For the first time, Skylar has a vision of her future self, able to take all the power she wants in the world, with the last fire dragon at her side.
“I hope that’s true.”
He might not hope it if he could hear her thoughts.
But still… “I don’t get you,” she says bluntly.
“The day Astrid arrived, you stopped me from helping a man. A Porter,” she explains when he just looks at her.
“The guards saw him using his power and I…” She shakes her head.
“Forget about it,” she mutters. “You probably don’t remember, just one man in among the chaos of that day, right? ”
“I remember. I didn’t know you were there. And I wasn’t trying to stop you helping him,” he continues before she can say anything.
“Then why did you land right there?”
He sighs, sounding tired. “Maybe, Skylar, if you stopped thinking of every single person in this castle as an enemy, you’d start noticing that not everyone agrees with what my father is doing. That maybe some of us have our own ways of standing up for what is right.”
She purses her lips. He and Mjolnir landed between her and the Porter that day. Between the Dreki and the Porter. And when they’d taken off again, the Porter was gone. Had, maybe, escaped. So is that what Zryan’s saying—that he was actually trying to help?
It’s not much—it’s a small act of rebellion when he should do so much more. But it’s something.
“Skylar,” Zryan begins, and something about the change in his tone makes her tense.
“About what you did, the night of the ball.” She narrows her eyes at him, daring him to go there, to lecture her, like the king did.
He holds up his hands. “I’m not going to have a go at you.
I would have done it, if I’d gotten there first.” A subtle edge of darkness creeps into his voice, and Skylar’s shoulders relax a little.
Darkness, she can understand. “But… how did you do whatever the fuck you did? The way you killed him, I get that. But the other stuff, the way you moved, the way you…” He shakes his head, and she doesn’t know if it’s because it disgusts him or because he doesn’t know how to describe it.
“I don’t know how,” Skylar admits. “I’ve always been able to do stuff like that. Well,” she corrects, “not quite like that. But I guess it’s like I can… channel the power? I don’t always mean to, but the energy I pull in, it has to… go somewhere.”

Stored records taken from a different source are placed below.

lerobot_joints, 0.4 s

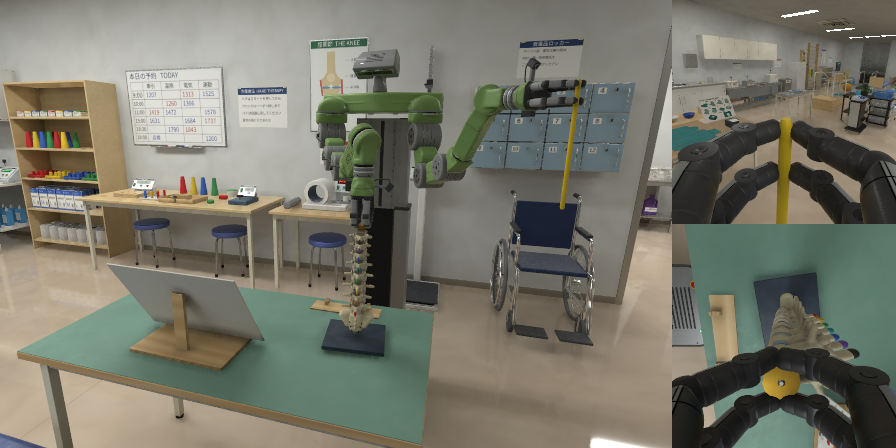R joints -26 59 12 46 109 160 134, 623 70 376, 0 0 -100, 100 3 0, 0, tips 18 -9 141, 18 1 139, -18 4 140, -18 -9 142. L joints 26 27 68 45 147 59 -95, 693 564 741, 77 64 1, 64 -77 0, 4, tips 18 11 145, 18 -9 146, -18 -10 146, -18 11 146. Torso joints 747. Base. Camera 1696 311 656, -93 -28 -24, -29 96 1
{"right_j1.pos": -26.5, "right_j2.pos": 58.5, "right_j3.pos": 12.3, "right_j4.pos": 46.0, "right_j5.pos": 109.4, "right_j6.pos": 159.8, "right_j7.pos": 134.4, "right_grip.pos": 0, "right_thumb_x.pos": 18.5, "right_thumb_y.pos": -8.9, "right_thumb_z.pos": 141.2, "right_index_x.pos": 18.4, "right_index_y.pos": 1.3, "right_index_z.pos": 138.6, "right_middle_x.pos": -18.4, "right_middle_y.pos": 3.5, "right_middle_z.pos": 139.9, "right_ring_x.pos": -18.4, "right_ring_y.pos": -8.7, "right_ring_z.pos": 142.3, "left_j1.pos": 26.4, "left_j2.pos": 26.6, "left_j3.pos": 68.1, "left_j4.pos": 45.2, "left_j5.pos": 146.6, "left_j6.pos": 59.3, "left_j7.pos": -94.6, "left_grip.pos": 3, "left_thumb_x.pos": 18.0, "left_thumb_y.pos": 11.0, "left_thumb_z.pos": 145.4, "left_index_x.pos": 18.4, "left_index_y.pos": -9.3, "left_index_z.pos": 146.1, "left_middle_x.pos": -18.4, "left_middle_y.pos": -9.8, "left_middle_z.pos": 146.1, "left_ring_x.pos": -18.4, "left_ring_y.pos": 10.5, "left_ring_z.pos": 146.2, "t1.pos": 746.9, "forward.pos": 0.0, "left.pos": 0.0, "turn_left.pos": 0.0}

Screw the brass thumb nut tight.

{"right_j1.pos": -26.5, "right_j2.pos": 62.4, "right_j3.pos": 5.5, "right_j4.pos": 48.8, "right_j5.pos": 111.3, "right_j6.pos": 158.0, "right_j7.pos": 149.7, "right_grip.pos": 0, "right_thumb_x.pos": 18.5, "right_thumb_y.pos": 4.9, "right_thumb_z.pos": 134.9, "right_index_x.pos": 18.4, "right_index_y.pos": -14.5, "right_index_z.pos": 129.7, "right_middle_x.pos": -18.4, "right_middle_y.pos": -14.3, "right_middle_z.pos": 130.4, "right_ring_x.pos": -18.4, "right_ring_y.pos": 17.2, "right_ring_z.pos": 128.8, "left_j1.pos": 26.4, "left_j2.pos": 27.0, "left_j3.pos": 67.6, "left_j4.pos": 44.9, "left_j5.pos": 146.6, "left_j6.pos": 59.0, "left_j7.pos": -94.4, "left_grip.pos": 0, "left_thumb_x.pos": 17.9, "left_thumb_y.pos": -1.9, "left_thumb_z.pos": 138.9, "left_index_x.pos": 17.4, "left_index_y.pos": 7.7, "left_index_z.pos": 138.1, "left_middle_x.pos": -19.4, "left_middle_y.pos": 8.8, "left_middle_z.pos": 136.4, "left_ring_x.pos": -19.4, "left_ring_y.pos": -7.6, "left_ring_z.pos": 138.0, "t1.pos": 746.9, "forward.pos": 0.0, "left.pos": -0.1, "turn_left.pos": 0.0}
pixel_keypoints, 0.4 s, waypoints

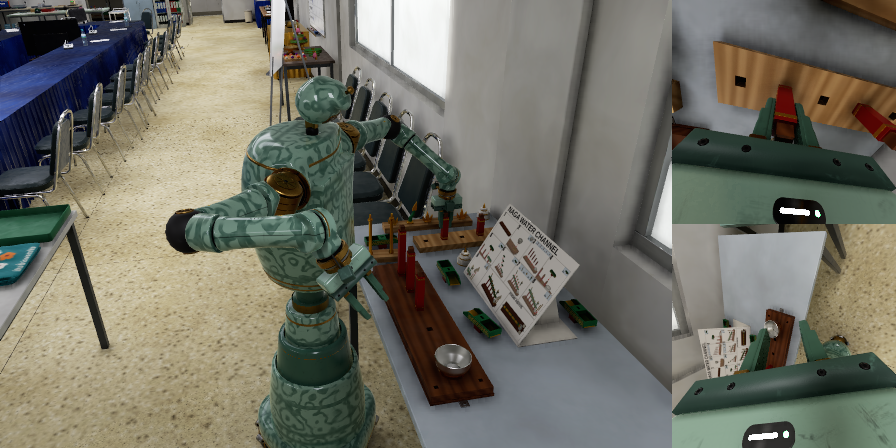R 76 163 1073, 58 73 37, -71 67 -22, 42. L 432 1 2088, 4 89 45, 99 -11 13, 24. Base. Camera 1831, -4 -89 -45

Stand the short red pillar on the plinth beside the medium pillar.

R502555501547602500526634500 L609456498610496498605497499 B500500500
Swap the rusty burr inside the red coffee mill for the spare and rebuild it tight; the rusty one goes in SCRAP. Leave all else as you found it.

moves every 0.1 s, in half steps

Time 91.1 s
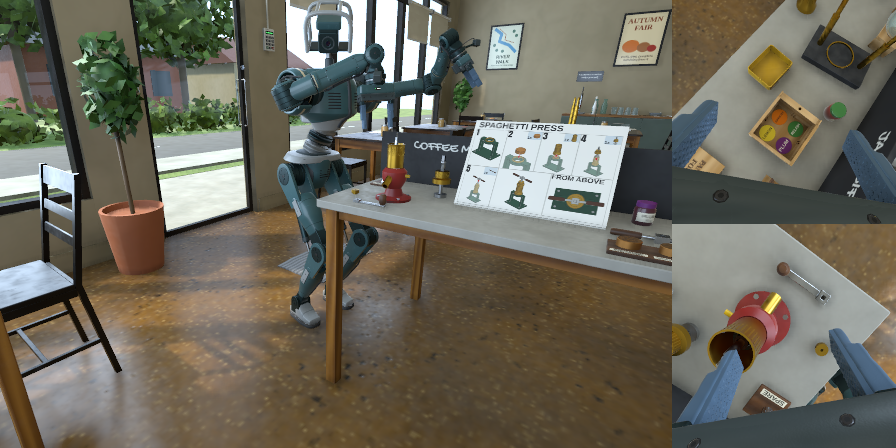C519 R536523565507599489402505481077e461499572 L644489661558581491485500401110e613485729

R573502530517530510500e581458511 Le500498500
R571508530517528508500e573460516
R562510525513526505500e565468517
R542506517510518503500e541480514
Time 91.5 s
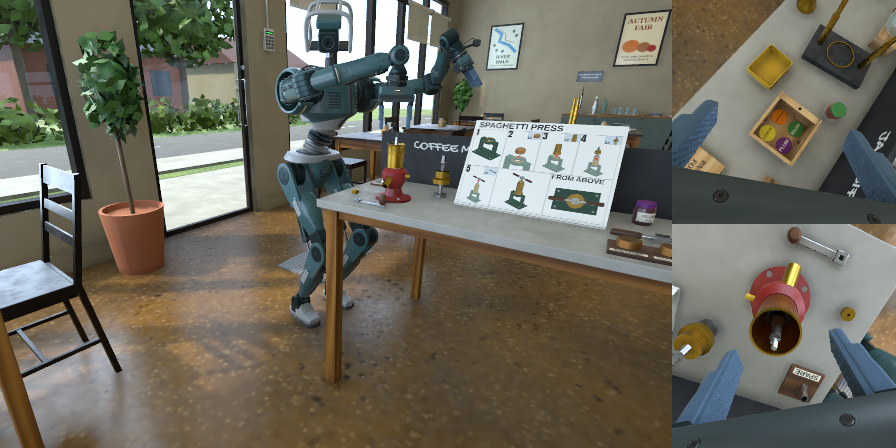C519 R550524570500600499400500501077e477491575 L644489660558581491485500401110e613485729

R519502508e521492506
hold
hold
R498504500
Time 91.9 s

He gives her a long look. “Ezra can’t do any of that.”
The executioner. She wonders if that’s another thing he would have done away with, had he become king. It surprises her a little that she wants to think that’s true.

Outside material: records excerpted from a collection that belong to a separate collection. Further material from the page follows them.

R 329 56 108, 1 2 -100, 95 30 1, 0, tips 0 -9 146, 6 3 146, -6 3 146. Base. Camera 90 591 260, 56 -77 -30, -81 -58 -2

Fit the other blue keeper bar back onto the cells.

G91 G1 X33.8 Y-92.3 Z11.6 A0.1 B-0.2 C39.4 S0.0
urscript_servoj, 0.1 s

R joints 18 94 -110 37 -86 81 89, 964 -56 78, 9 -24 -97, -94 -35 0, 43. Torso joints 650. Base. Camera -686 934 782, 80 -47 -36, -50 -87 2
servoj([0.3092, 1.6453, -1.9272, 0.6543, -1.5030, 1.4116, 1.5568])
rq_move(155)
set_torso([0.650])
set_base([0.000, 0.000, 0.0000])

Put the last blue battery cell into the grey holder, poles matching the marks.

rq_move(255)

“No,” she agrees. “But maybe Exhausters are all different. Not all Sensors or Illusionists work the same way, do they? It was a lot that night, though,” she admits. “It was… more.”
They are quiet for a while, Kaida’s impatient growls filling the silence. Then he murmurs into the dark, “Thank you for saving her.”

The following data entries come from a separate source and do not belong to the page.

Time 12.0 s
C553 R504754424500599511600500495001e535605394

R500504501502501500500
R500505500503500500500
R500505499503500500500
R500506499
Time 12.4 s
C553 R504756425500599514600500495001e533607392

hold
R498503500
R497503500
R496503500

She was saving herself, too, technically, but neither of them say that—because it’s like he knows that she would have done it anyway. It doesn’t necessarily make sense, but as it turns out, she doesn’t want Astrid to die.
Neither of them say the rest, though perhaps the silence says it for them. Because soon Skylar won’t be able to save her. Soon, it will only be each other they need saving from.